A precise theoretical understanding of diboson production processes at the LHC is crucial both in the context of tests of the SM and in the one of the direct searches for anomalous triple-gauge-boson interactions.

In this paper we presented a phenomenological study of \(\mathrm {W}\mathrm {W}\) (\(\rightarrow \mathrm {e^+}\nu _{\mathrm {e}}\mathrm {\mu ^-}\bar{\nu }_{\mu }\)), \(\mathrm {W}\mathrm {Z}\) (\(\rightarrow \mathrm {e^-}\overline{\nu }_{\mathrm{e}} \mu ^+ \mu ^-\)), and \(\mathrm {Z}\mathrm {Z}\) (\(\rightarrow \mathrm {e^+}\mathrm {e^-}\mu ^+ \mu ^-\)) production considering event selections of interest for the aTGCs searches at the LHC. For \(\mathrm {W}\mathrm {W}\) and \(\mathrm {Z}\mathrm {Z}\) production we included the impact of the loop-induced \(\mathrm {g}\mathrm {g}\rightarrow VV\) processes at LO.

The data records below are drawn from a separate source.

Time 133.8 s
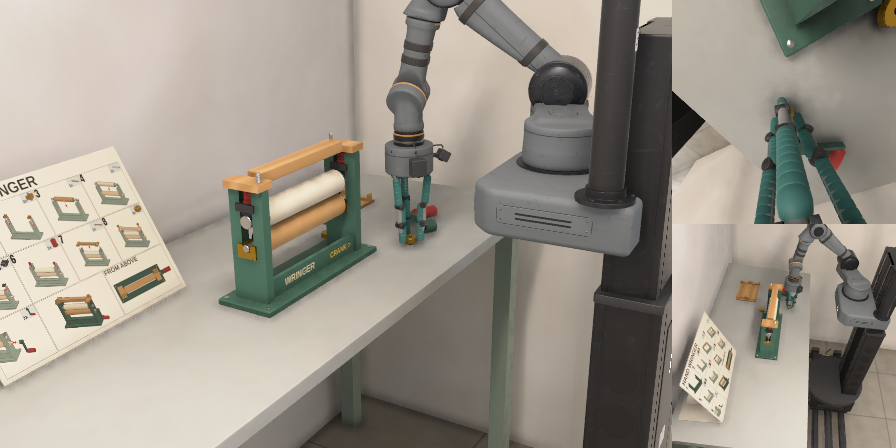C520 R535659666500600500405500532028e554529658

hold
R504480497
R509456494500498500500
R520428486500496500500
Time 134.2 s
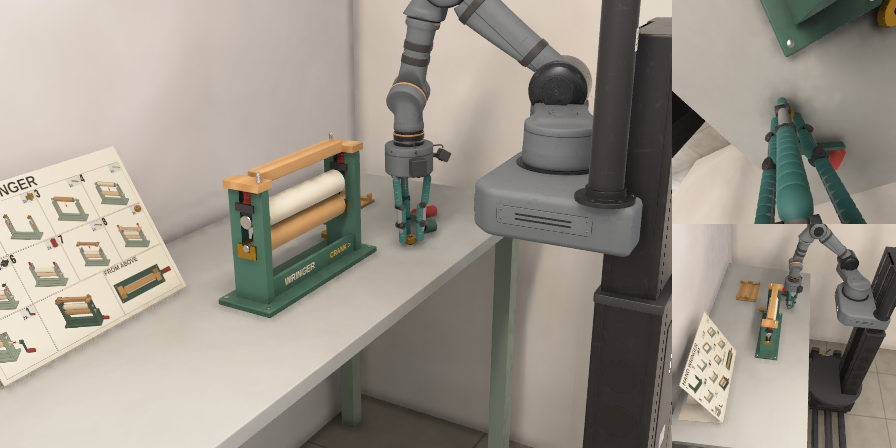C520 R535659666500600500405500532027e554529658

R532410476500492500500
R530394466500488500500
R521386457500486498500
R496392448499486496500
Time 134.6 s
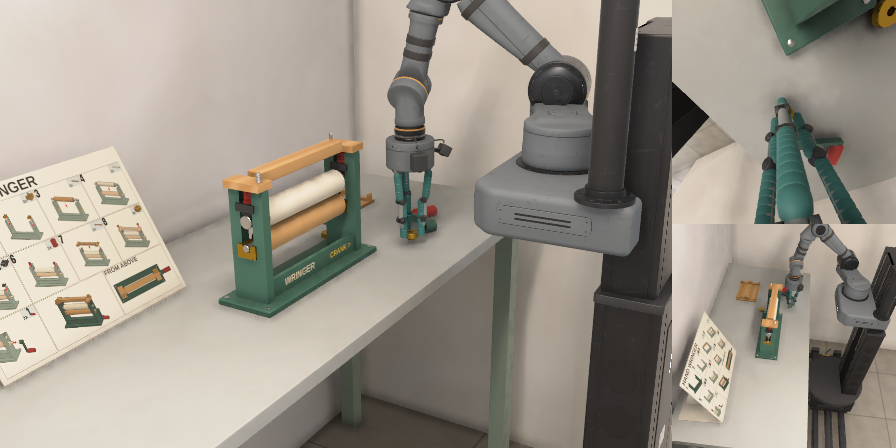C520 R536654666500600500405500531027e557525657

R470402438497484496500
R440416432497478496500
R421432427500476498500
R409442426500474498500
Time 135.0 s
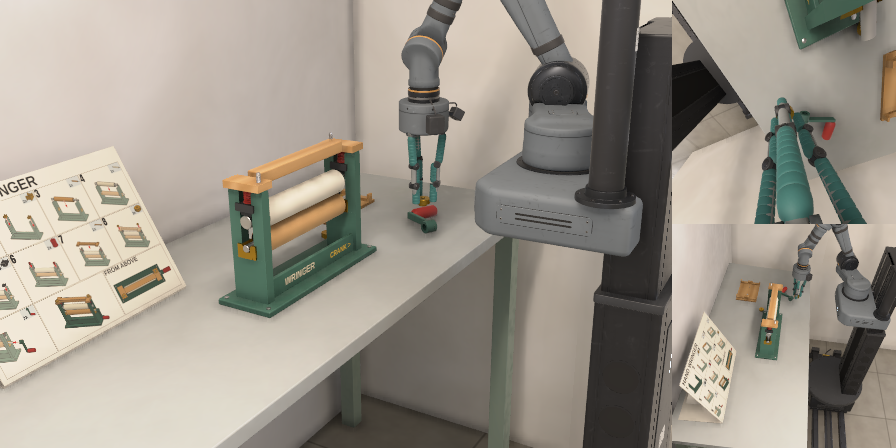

The calculation described in this paper is the first application of Recola2 in the EFT context: a UFO model file including the SM Lagrangian as well as the dimension-6 (-8) operators relevant for \(\mathrm {W}\mathrm {W}\) and \(\mathrm {W}\mathrm {Z}\) (\(\mathrm {Z}\mathrm {Z}\)) production have been implemented using the Mathematica package FeynRules. The model file has been converted to a Recola2 model file by means of the Python library REPT1L. All NLO QCD and NLO EW corrections in this paper have been computed with Recola2.

The code has been used to study the effect of the aTGCs in the EFT framework at LO and at NLO QCD for some observables of experimental interest. We found that the sensitivity to the aTGCs is in general reduced at NLO QCD because of real radiation contributions, like the opening \(\mathrm {g}q\)/\(\mathrm {g}\overline{q}\) channels, which are less sensitive to the aTGCs. From a quantitative point of view, the reduction in the sensitivity to aTGCs depends on the analysis setup and on the observables under consideration. If the terms involving squared anomalous couplings (\({\mathrm{EFT}^2}\) terms) are taken into account, this effect is proportional to the ratio of the NLO QCD corrections to the \({\mathrm{EFT}^2}\) terms and the NLO QCD corrections to the SM predictions. We also disentangled the effect of the interference terms linear in the anomalous couplings (\({\mathrm{SM}\times \mathrm{EFT}}\)) and the \({\mathrm{EFT}^2}\) terms and we showed how the latter dominate over the interference terms almost everywhere in the distributions of interest for the aTGCs searches at the LHC.